The For decision node drop list displays the list of all decision nodes in the model. Because the model contains only one decision node, Investment decision, it is the choice. This drop list indicates the decision that will immediately succeed the observation.
The From point of view drop list displays the list of all decision nodes in the model. Because the model contains only one decision node, Investment decision, it is the choice. This drop list is used to select the node that is the reference point, i.e., from which point of view the value of information is being asked. This field is of importance only when there are more than one decision node and the decision to be made after observing the information is not the first decision to be made.
The Results pane displays the results of VOI calculation, once the Update button is clicked.
Suppose we want the value of information of the node Expert forecast. We proceed as follows:
1. Check the box next to Expert forecast in the left pane.
Because there is only one decision node, it is automatically selected in the For decision node and From point of view drop lists.
2. Click on the Update button to calculate VOI.
GeNIe will display the calculated value of information for the node Expert forecast, i.e., value of observing it before making the decision Investment decision, in the lower-right pane, as shown below:
The forecast of our expert is worth $320 to our investor. This is the difference between the expected value of the optimal decision given perfect information about the node Expert forecast and the expected value of the optimal decision given no information about the node Expert forecast. A positive value means that knowing the value of the node Expert forecast will improve the expected value of the decision. A zero value would mean that learning the value of the node Expert forecast before making the decision has no impact on the decision. It can be proven that VOI calculation always yields a non-negative value - the intuition behind this is that we are never worse off by obtaining more information (in other words, it never makes sense not to know something that we could know).

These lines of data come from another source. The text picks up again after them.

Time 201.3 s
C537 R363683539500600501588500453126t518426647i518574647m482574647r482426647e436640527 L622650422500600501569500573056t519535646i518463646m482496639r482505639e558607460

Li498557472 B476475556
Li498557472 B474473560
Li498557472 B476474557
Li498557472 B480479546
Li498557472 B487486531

Let us now examine the decisions that the investor will face after she has heard the forecast. To do so, we need to add an arc between the node Expert forecast and the node Investment decision, obtaining the following diagram:
Please note that the arc between the nodes Expert forecast and Investment decision is dashed. Arcs entering decision nodes have a special meaning in influence diagrams - they are informational arcs and denote the fact that the decision maker will know the outcomes of the nodes at the tails of the informational arcs before she makes the decision.
Update the values using Update (
) button from Standard Toolbar. After updating the values we observe the following result in the Value tab of the node Investment decision:
Our investor should ask expert opinion if expert opinion costs less than $320 (please note that this was the calculated value of information for the node Expert forecast) and in case the forecast is Good, she should invest in the venture. If the forecast is Moderate or Poor, however, she should not invest, as safe investment in a bank yields a higher expected value.
The above procedure computes the expected value of perfect information (EVPI). In order to compute the expected value of imperfect information (EVII) for a node N, you need to specify the reliability of the source of information about N by an additional node M, a direct descendant of N and then compute the EVPI for M. This will be equal to the EVII for N. This is, in fact, precisely what is being done by nodes Success of the venture and Expert forecast. We would love to know the value of the node Success of the venture. However, this is unattainable and the only thing we can obtain is imperfect information through Expert forecast. Node Expert forecast is such an imperfect source of information about the node Success of the venture. This imperfection is characterized by the probability distribution conditional on node Success of the venture. Within an influence diagram, there is no distinction between the value of perfect and imperfect information. Value of information, as calculated in an influence diagram is always value of perfect information. It is the relationship between the observed variable and the variable that we are really interested in that make information perfect or imperfect.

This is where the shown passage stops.